L’arresto e le accuse di “persecuzione”
L’arresto di Leonardo Bertulazzi, ex membro della colonna genovese delle Brigate Rosse, avvenuto giovedì a Buenos Aires, è stato definito “illegale” dai familiari e amici dell’uomo. In un comunicato diffuso sui social, si parla di una “persecuzione” coordinata tra Italia e Argentina, con l’obiettivo di arrestare Bertulazzi.
Secondo i familiari, la revoca dello status di rifugiato, di cui Bertulazzi godeva dal 2004, è stata comunicata “solo pochi minuti prima dell’arresto”, dimostrando l’intenzione di negare il diritto alla difesa. Viene inoltre sottolineato che non sono stati notificati nuovi fatti che giustifichino l’arresto preventivo.
La difesa e la richiesta di arresti domiciliari
La difesa di Bertulazzi ha presentato una richiesta di arresti domiciliari, ritenendo che il settantunenne abbia diritto a questa misura in considerazione della sua età.
Fonti della difesa hanno confermato all’ANSA che la revoca dello status di rifugiato non è ancora definitiva e verrà appellata nelle prossime ore.

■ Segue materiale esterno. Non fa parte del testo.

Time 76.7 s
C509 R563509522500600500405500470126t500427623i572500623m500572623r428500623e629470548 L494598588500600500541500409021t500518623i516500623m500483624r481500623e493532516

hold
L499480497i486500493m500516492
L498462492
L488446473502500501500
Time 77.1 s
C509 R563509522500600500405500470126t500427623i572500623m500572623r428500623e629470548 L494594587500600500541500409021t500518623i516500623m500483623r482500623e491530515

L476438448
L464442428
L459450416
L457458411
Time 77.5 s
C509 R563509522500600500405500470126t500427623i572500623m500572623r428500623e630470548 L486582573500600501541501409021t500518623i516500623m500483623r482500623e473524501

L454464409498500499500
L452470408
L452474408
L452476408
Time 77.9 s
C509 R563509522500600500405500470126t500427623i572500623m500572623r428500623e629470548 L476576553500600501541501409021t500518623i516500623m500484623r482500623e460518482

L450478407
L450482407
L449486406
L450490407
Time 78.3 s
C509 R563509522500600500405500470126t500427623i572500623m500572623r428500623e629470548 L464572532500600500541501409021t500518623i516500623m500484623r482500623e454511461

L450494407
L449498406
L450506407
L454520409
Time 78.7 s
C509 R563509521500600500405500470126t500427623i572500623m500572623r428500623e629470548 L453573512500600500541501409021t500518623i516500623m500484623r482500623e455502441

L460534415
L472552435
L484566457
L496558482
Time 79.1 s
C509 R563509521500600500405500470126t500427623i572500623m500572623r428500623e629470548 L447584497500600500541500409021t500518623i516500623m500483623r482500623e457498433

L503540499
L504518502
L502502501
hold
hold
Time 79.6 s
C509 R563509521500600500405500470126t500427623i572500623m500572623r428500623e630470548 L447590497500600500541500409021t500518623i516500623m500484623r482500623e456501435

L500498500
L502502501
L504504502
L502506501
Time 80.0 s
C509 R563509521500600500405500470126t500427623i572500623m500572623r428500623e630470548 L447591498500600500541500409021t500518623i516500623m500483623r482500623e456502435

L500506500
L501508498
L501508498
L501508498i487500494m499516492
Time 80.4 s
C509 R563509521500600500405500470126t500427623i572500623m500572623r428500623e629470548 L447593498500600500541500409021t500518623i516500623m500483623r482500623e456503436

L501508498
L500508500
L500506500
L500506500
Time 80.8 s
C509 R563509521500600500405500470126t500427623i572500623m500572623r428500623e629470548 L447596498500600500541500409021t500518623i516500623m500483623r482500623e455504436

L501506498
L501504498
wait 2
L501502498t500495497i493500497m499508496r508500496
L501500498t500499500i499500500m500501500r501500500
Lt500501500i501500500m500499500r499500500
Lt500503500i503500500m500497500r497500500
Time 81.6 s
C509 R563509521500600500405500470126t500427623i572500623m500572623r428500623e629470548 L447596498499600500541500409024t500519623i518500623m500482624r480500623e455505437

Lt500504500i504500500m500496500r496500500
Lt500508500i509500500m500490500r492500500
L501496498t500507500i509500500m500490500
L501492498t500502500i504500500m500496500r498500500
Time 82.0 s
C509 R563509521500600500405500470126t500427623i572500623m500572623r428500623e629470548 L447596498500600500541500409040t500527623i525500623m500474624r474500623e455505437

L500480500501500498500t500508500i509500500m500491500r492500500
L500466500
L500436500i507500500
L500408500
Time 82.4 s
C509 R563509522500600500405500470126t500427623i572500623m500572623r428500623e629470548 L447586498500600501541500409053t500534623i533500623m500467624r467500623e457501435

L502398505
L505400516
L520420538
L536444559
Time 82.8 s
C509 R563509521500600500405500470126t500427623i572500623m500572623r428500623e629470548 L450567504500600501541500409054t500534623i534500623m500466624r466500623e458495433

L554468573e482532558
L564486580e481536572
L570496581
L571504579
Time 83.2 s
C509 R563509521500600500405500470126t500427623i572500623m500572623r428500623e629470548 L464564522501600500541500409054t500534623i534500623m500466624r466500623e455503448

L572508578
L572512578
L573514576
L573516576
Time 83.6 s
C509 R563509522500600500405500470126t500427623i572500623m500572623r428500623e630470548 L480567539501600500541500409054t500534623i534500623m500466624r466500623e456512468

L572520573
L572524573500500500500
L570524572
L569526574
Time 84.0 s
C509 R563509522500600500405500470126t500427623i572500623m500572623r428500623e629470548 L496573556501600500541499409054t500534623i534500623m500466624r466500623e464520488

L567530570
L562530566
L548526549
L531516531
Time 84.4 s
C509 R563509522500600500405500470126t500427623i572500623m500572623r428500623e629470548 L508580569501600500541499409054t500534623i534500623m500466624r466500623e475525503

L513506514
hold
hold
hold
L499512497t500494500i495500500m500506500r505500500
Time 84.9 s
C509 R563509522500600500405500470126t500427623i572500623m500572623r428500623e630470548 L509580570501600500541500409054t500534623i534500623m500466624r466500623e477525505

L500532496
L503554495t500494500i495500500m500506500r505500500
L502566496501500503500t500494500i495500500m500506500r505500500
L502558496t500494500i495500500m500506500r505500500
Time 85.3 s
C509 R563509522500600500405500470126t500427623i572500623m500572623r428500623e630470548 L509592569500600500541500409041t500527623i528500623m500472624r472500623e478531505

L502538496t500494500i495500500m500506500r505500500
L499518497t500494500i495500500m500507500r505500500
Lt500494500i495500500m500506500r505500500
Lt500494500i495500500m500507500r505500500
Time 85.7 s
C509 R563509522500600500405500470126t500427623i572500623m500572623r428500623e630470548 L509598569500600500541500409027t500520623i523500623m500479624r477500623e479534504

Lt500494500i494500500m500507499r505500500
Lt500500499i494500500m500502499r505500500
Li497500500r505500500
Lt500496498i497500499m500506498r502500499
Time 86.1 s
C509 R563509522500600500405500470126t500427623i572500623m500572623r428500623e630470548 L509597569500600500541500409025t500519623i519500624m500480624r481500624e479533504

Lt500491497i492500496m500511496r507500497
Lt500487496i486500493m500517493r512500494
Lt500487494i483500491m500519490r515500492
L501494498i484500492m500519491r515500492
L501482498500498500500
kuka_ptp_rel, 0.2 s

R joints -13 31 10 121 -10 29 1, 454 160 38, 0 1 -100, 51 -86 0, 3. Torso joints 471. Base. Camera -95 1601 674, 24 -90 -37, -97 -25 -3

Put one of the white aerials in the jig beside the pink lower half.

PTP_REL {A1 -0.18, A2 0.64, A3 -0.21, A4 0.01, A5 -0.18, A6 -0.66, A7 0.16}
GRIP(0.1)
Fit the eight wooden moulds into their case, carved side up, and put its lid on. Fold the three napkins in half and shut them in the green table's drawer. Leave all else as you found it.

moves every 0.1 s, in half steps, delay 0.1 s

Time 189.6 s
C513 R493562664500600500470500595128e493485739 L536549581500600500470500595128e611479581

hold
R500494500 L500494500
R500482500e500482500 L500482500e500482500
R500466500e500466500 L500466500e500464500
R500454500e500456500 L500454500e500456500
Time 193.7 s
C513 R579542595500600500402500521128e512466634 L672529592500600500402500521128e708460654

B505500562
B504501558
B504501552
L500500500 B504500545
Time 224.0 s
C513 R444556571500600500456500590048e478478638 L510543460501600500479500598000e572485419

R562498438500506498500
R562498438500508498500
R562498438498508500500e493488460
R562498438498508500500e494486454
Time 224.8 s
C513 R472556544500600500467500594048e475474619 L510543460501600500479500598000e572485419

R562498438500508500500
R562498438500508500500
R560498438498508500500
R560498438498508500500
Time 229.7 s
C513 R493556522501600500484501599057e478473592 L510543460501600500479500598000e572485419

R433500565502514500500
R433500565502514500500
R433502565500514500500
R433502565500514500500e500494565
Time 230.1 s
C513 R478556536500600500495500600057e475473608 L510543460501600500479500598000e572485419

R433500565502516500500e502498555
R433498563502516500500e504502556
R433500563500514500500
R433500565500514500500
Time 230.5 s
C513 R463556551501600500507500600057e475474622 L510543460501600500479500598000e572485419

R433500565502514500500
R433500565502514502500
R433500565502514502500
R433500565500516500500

Il passato di Bertulazzi e le accuse
Leonardo Bertulazzi è stato condannato in contumacia dalla giustizia italiana a 15 anni per la sua partecipazione al sequestro dell’armatore genovese Pietro Costa. Si ritiene che i proventi del riscatto siano stati utilizzati per finanziare il sequestro del segretario della Dc, Aldo Moro.
Un caso complesso e delicato
L’arresto di Bertulazzi solleva una serie di questioni complesse, che riguardano la giurisdizione internazionale, il diritto alla difesa e la lotta al terrorismo. È importante attendere l’esito delle indagini e del processo per avere un quadro completo della situazione. È fondamentale che ogni individuo abbia la possibilità di difendersi in modo equo e che le accuse siano supportate da prove concrete. La vicenda di Bertulazzi ci ricorda l’importanza di garantire il rispetto dei diritti umani e della giustizia in ogni circostanza.